Today, after several weeks or rehab, was the day. It was the first real walk outside. No more treadmills, elliptical or other hamster wheel kind of indoor movements. Now, pain was there. As you can expect. But also, improvements. And, very quickly there was a feeling of gratitude. Yup, this being felt grateful for this wonderful healing. I mean, there is this human body that is totally alive, that actually knows to heal itself. So much intelligence, and we get to experience this in such an intimate way. How amazing is that?
And, with this, there was also a very clear understanding. I am animating this living body. Yet, I am not this body. But, I can witness all these experiences. Sometimes there will be pain, other times, pleasure.
But, there was something else.
It seems that there is always something else, doesn’t it? Today, after the walk, I felt completely and totally new. A new person? Not really a person. More like, less of a person. A much lighter and free-like version. Liked I left a big heavy chunk of past material behind.
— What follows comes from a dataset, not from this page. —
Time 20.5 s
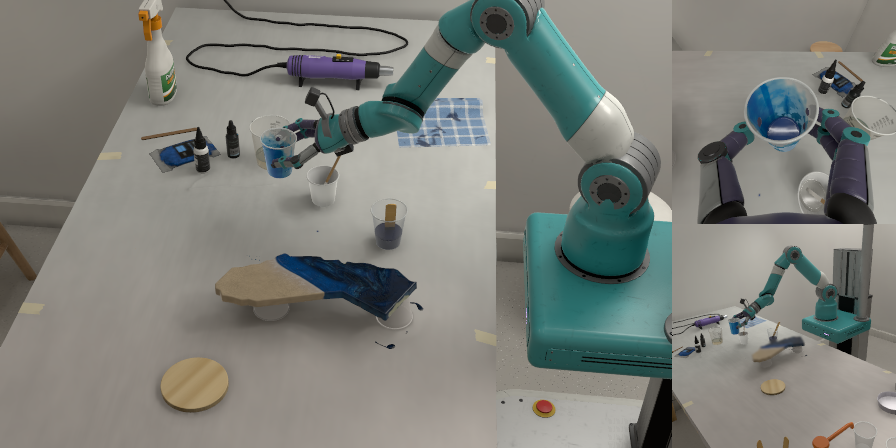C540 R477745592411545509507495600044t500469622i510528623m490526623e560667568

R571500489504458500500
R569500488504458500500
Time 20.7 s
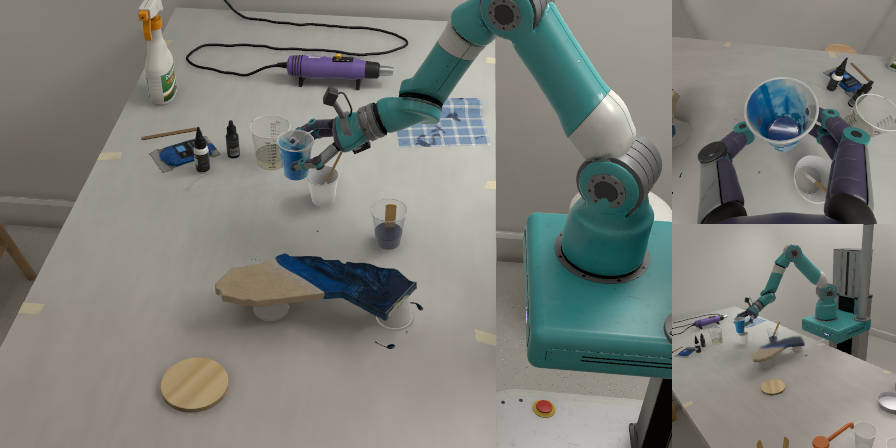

We often carry our past with us as we live our life. But then, can we live our life in the present moment with all this past? Not really, or at least, not easily. So then, it begs the question. What happens if we let our past go?
Guess what? We will still be here. Just, without that past. Or, with less of its weight. Or, whatever we believed our past mean.
You can think about your past as a heavy backpack you carry with you everywhere you go. It’s heavy, it’s annoying, and it makes your back hurt. In fact, even when you go to sleep at night, you wake up later terrified that someone took your bag. That precious bag. Your past.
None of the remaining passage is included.